Sebagian panorama kehidupan, saat ini, di banyak kawasan cenderung berwajah garang,
konflik, dan perang. Kita prihatin dan mengecam keras tindakan Israel, yang semena-mena
atas Masjis Al-Aqsha dan rakyat Palestina, yang selalu menyebarkan bencana dan kerusakan
di kawasan Timur Tengah. Kita juga berharap, agar saudara-saudara Muslim di Rohingya dan
kawasan lain yang masih berada dalam penderitaan, memperoleh perlindungan Allah dan
jalan keluar yang terbaik. Kita juga berharap, agar Perserikatan Bangsa-Bangsa benar-benar
tegas dalam menegakkan perdamaian dan tidak diskriminasi, hanya karena mengikuti
kemauan negara-negara adidaya yang merusak tatanan dunia yang baik untuk semua.

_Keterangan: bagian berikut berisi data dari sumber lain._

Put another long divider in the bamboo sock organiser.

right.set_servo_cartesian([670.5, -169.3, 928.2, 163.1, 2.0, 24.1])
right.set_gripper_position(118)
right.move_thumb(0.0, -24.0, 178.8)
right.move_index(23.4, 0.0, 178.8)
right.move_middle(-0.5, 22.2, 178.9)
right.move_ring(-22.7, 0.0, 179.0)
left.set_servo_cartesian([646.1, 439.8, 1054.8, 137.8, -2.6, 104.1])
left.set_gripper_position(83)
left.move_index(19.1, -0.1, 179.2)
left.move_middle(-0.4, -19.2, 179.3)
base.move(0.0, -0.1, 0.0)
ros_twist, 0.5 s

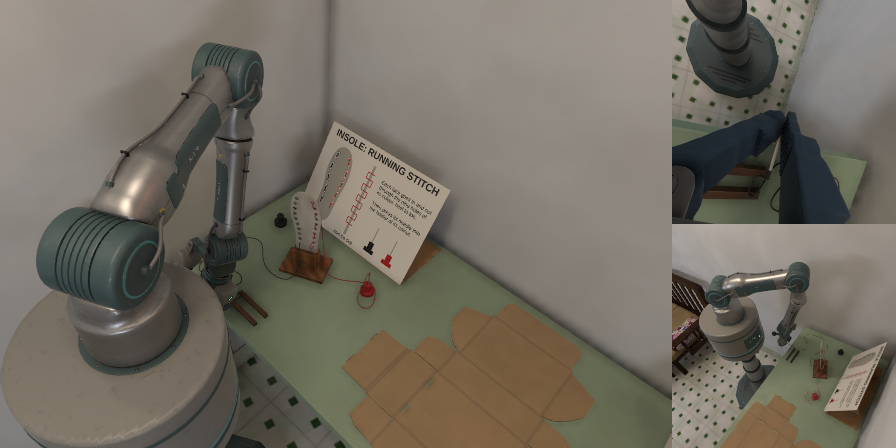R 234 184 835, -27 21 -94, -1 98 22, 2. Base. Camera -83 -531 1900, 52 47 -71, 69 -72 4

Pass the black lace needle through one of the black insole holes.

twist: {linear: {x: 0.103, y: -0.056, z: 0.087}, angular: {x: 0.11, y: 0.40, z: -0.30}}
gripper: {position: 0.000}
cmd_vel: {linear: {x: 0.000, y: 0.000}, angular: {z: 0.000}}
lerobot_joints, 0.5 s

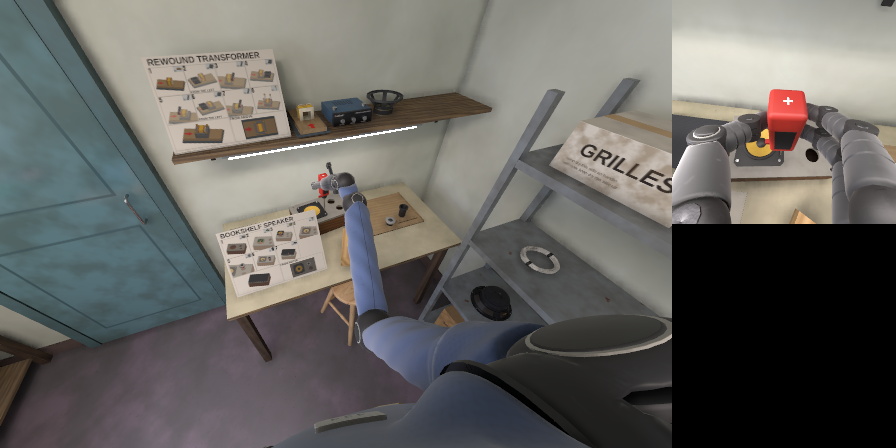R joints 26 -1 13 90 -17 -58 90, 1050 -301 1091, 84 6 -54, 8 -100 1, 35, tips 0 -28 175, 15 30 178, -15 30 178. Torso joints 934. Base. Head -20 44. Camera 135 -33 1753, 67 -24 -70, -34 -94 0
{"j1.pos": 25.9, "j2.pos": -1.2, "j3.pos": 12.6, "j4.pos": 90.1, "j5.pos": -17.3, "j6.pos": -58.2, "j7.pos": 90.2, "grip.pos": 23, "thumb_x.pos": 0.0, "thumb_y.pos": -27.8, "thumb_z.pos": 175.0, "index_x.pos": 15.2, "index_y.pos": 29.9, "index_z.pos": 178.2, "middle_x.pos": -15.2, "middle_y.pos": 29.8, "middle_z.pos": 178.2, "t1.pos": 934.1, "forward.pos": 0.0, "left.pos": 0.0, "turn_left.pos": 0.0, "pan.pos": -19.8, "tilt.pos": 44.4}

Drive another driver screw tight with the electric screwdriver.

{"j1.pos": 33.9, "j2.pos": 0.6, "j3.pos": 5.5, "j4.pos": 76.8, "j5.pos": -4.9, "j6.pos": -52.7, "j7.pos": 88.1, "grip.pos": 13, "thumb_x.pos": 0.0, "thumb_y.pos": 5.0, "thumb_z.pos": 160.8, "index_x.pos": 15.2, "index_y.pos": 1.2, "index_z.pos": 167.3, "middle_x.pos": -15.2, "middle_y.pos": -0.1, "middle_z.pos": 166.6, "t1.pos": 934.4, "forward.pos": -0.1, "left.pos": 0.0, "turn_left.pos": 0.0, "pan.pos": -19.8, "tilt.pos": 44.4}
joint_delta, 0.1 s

Kita juga peihatin dengan perkembangan dan dampak negatif media sosial. Media sosial
sering menjadi ajang relasi yang kurang baik, seperti mudah menebar kebencian,
permusuhan, fitnah, amarah, dan ujaran-ujaran tak pantas, sehingga kehilangan keadaban dan
bingkai akhlaq karimah. Kekerasan terjadi di banyak ranah kehidupan. Kini, insan beriman di
mana pun berada, diuji ketulusan dalam hidup berbasis nilai-nilai Ilahi dalam menghadapi
dunia yang banyak kepentingan harta, tahta, dan pesona dunia yang serba menghalalkan apa
saja. Kehidupan politik yang serbabebas, ekonomi yang serbakapitalistik, dan budaya populer
yang memuja kesenangan inderawi, membuat masyarakat kehilangan nilai-nilai Ilahi yang
bermakna utama.

Bagi Mukmin sejati bahwa ibadah haji, qurban, dan inadah-ibadah lainnya harus menjadikan
dirinya semakin dekat dengan Allah dan berbuat kebaikan bagi sesama dalam jalinan
habluminallah dan habluminannas yang harmonis. Jika setiap muslim memiliki relasi
habluminallah dan habluminannas yang baik dan seimbang, maka akan melahirkan
kehidupan yang utama di dunia dan akhirat. Sebaliknya manakala habluminallah dan
habluminannas tidak terjalin baik, maka terjadi kerusakan dalam kehidupan manusia
umat sebagaimana firman Allah dalam Surah Al-Imran Ayat 112 :

Artinya: “Mereka diliputi kehinaan di mana saja mereka berada, kecuali jika mereka
berpegang kepada tali (agama) Allah dan tali (perjanjian) dengan manusia, dan mereka
kembali mendapat kemurkaan dari Allah dan mereka diliputi kerendahan. Yang demikian itu
karena mereka kafir kepada ayat-ayat Allah dan membunuh para nabi tanpa alasan yang
benar. Yang demikian itu disebabkan mereka durhaka dan melampaui batas” (QS Ali Imran:
112).

‫ هللا أكبر وهلل الحمد‬،‫ هللا أكبر‬،‫ هللا أكبر‬،‫هللا أكبر‬


Ma’asyiral Muslimin Wal Muslimat
Jama’ah Idul adha Rahimakumullah

Di akhir khutbah ini, marilah kita berdo’a, agar shalat Idul Adha, ibadah qurban serta segenap
ibadah kita selaku Muslim melahirkan kehidupan yang khusyuk, baik, dan utama. Saudara-
saudara kita yang tengah menunaikan ibadah haji, diberi kemudahan dan keberkahan oleh
Allah serta menjadi haji yang mabrur.

Saudara-saudara kita di manapun berada, yang ditimpa musibah agar diberi kesabaran dan
anugerah Allah. Agar kehidupan di dunia ini, senantiasa berada di jalan-Nya, beribadah dan
menjalankan tugas ke-khalifahan dalam bimbingan-Nya, serta di akhirat kelak, menjadi
penghuni Jannatun -Na’im dalam ridla dan karunia-Nya. Amin ya Rabb al-‘Alamin.